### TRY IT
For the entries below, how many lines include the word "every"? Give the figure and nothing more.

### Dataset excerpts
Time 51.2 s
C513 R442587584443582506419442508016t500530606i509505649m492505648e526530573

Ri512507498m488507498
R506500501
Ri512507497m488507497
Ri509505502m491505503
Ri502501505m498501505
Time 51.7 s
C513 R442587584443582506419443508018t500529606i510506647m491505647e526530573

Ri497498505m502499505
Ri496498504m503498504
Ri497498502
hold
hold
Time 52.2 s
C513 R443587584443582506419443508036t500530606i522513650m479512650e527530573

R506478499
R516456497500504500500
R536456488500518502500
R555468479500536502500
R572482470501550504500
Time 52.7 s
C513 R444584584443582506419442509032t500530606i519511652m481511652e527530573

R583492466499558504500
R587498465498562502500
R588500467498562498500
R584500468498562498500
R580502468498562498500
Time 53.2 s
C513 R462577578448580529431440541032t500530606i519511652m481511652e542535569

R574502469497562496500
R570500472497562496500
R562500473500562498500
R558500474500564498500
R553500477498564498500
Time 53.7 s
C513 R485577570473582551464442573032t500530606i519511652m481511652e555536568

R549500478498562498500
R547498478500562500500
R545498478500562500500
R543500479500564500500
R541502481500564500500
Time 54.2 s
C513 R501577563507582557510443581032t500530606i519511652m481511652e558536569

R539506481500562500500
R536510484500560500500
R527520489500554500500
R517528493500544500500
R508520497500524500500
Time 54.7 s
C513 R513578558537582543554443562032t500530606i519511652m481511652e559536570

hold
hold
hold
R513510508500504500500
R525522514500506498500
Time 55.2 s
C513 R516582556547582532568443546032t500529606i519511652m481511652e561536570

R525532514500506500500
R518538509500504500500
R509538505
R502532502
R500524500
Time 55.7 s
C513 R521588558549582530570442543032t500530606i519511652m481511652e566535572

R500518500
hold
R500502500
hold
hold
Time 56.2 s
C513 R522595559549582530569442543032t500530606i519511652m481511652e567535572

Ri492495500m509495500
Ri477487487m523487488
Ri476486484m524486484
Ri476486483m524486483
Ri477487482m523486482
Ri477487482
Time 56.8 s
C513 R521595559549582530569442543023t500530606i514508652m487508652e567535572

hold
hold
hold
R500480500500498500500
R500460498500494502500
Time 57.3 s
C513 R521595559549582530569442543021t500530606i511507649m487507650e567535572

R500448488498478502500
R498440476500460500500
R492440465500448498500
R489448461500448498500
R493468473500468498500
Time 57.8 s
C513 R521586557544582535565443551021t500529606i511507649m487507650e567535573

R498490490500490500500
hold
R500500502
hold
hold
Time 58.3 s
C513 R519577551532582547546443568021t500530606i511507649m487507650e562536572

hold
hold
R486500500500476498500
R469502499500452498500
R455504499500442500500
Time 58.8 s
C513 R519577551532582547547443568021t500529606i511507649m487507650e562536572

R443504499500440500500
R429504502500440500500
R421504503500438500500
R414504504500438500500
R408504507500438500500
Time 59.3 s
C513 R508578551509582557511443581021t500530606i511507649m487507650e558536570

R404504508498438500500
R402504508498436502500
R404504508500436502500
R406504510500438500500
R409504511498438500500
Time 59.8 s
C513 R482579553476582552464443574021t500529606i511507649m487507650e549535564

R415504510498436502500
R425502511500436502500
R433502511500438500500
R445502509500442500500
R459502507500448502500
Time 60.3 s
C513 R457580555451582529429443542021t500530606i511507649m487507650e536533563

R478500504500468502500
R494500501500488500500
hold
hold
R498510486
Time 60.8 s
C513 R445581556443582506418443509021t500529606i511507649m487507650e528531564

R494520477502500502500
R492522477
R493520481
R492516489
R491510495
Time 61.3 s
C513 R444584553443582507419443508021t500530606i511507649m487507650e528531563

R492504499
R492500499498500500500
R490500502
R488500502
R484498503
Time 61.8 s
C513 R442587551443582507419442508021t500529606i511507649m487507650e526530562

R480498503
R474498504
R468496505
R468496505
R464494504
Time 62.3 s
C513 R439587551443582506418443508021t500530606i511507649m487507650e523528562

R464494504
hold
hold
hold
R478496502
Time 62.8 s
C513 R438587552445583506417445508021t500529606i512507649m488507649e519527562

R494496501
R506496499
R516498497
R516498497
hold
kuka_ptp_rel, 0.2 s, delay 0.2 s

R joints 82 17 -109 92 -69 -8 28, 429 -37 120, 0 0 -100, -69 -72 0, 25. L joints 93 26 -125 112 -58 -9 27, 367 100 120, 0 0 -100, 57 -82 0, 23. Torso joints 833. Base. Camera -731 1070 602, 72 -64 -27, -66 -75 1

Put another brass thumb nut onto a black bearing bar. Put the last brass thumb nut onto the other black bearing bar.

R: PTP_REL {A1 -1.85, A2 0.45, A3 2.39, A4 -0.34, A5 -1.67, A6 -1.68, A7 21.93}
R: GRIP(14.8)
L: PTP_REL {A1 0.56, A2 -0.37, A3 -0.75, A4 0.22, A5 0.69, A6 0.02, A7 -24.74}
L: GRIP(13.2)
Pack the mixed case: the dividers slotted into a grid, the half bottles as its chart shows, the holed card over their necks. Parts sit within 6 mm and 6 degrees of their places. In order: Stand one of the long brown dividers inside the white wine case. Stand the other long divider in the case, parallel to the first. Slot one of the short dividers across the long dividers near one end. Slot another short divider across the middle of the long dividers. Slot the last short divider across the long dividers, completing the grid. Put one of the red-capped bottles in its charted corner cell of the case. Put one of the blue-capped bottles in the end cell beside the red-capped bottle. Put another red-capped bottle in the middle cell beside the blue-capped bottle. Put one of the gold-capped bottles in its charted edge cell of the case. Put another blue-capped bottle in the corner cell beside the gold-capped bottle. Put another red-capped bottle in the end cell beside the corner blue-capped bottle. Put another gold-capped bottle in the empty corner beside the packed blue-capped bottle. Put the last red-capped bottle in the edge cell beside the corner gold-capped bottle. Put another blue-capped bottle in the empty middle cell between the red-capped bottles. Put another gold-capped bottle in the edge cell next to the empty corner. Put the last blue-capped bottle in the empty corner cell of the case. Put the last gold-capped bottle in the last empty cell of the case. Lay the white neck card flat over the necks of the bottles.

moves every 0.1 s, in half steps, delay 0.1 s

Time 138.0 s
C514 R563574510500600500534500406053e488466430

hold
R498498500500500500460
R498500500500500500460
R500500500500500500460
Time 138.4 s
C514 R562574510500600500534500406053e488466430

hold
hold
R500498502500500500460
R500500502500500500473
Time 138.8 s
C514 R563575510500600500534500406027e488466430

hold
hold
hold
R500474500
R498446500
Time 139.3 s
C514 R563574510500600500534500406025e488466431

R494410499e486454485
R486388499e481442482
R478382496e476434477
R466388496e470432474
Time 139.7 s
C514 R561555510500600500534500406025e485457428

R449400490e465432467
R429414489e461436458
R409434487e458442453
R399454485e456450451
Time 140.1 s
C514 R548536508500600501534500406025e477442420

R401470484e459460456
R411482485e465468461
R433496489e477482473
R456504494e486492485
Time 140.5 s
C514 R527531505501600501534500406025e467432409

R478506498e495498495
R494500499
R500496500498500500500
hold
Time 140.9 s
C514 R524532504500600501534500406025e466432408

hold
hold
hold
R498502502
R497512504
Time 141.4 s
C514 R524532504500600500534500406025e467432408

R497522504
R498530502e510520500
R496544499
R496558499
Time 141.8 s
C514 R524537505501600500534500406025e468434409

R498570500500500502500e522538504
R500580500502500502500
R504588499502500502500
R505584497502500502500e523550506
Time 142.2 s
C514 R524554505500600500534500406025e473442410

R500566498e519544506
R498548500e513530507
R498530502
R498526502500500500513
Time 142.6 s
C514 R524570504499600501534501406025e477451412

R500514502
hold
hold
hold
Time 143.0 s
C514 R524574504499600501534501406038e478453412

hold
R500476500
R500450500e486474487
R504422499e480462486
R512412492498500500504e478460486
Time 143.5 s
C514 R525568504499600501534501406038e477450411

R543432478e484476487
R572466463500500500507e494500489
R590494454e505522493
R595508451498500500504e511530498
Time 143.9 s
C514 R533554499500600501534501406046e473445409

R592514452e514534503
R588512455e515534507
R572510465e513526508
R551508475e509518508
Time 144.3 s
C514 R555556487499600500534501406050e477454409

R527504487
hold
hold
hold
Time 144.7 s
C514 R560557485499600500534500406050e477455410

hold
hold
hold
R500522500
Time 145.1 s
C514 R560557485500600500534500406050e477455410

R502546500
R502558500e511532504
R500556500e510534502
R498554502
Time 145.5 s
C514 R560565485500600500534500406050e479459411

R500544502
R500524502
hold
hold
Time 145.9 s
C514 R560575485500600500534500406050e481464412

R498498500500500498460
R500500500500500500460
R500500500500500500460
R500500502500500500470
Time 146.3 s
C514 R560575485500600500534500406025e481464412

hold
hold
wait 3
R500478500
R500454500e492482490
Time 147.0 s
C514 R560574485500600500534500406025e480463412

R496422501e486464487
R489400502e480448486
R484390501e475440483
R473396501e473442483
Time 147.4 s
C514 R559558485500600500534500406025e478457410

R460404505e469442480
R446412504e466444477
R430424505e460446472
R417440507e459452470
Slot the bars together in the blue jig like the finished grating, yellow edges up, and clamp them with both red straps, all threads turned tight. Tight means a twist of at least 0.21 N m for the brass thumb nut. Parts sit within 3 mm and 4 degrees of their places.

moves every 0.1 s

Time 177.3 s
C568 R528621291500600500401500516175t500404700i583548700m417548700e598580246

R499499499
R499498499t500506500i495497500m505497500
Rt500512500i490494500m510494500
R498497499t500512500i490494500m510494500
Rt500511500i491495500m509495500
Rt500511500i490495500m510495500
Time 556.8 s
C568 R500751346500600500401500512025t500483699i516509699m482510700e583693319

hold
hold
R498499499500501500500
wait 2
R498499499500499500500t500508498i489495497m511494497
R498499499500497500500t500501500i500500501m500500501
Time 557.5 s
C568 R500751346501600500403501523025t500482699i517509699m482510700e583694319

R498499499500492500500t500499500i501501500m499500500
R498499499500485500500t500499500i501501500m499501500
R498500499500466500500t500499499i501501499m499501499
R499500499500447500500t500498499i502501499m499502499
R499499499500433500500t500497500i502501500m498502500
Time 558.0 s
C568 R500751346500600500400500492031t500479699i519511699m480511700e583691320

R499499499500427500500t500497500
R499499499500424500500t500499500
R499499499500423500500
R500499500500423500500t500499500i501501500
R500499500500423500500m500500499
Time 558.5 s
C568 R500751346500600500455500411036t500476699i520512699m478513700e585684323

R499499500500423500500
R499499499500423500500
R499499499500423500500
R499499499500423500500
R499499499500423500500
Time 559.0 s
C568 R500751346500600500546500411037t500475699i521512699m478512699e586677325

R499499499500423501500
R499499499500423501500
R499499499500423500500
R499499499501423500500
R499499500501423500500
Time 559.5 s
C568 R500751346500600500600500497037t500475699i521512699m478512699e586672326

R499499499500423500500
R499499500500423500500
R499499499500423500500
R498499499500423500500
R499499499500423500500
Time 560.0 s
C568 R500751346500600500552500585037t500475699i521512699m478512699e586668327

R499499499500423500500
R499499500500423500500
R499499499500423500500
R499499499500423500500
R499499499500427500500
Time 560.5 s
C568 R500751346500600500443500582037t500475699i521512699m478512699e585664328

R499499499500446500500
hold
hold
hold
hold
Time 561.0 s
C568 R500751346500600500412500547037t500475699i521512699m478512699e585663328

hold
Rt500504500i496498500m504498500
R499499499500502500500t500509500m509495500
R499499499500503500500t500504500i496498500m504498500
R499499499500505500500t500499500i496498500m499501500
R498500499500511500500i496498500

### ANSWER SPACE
2